Фэй не ошибся. Катон, действительно, был доволен собой и жизнью. Заколов сенатора Меммия кинжалом, украденным у соседей-варваров, он спешно покинул место преступления.

Окольными путями добрался до Виа Фламиниа, и долго сидел в кустах, не решаясь подойти к повозке с обещанным ему вознаграждением. Он хорошо знал повадки заказчиков убийства: исполнителя чаще всего умертвлял другой наемный убийца.

Не увидев поблизости никого, кроме сидящего в повозке человека, Катон вышел из укрытия, обменялся несколькими фразами с возницей, затем занял его место и покатил в сторону от Рима.

В этой жизни он не доверял ни одному человеку.

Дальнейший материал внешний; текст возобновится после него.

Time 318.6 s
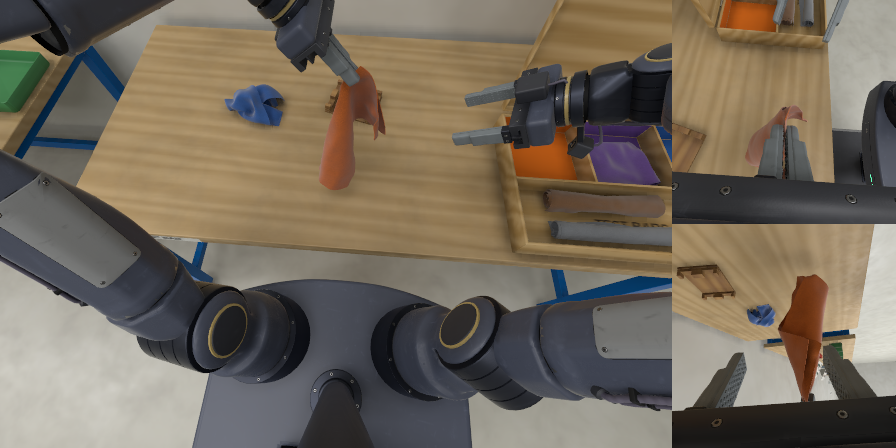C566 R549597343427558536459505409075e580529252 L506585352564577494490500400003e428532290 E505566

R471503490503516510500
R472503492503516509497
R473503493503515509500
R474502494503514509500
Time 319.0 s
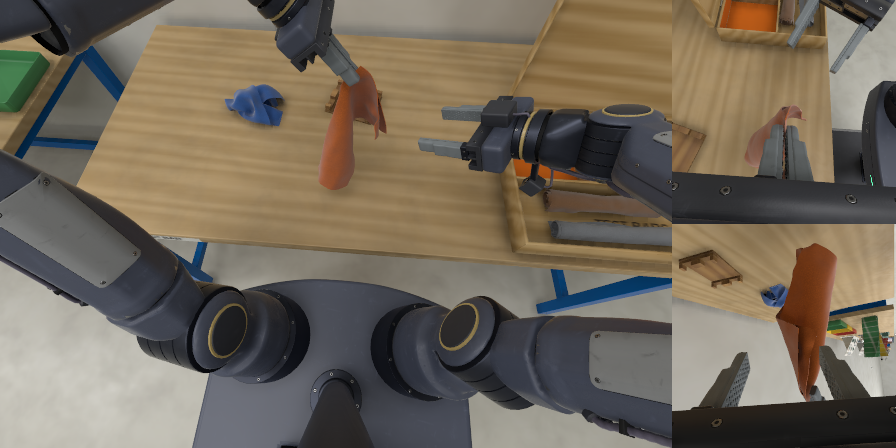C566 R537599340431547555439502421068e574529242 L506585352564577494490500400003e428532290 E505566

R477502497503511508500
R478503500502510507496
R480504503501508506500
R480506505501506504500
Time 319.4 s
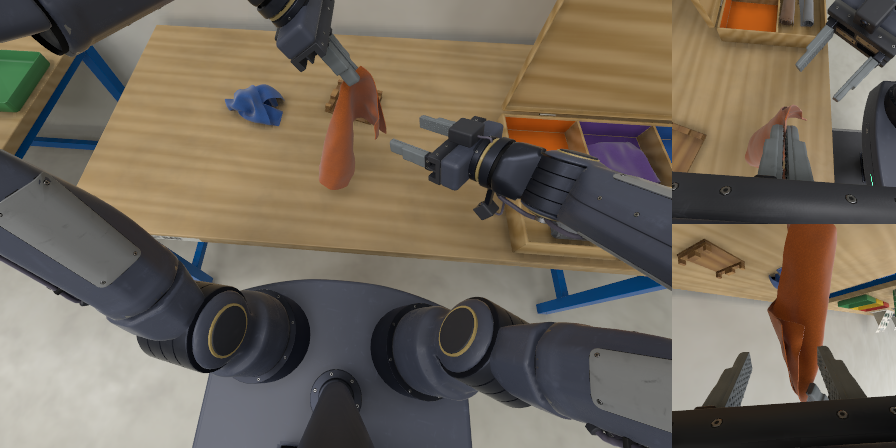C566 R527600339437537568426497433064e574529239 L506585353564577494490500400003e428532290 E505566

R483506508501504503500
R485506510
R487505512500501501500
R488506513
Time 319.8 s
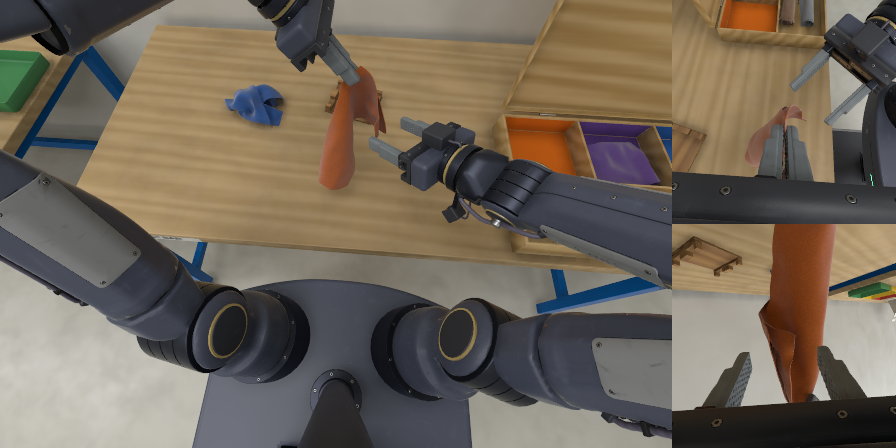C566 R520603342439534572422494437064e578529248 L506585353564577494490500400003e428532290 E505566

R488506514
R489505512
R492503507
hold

И потому, отъехав на некоторое расстояние, остановил лошадь, залез в повозку, где под капустой и грудой зелени обнаружил несколько мешков с деньгами.

Геркулес не обманул.

Наличие денег означало многое и, в первую очередь, надежды на будущее. Геркулес вполне мог расправиться с ним, или не расплатиться. Он этого не сделал. Следовательно, Катон ему еще нужен. Впрочем, при таких деньгах можно и не возвращаться в Рим.

Часть своих денег Катон спрятал в надежном месте, и через три дня, благополучно отплыл на корабле в Египет.

В Александрии он уже побывал два года назад, и успел завязать полезные знакомства.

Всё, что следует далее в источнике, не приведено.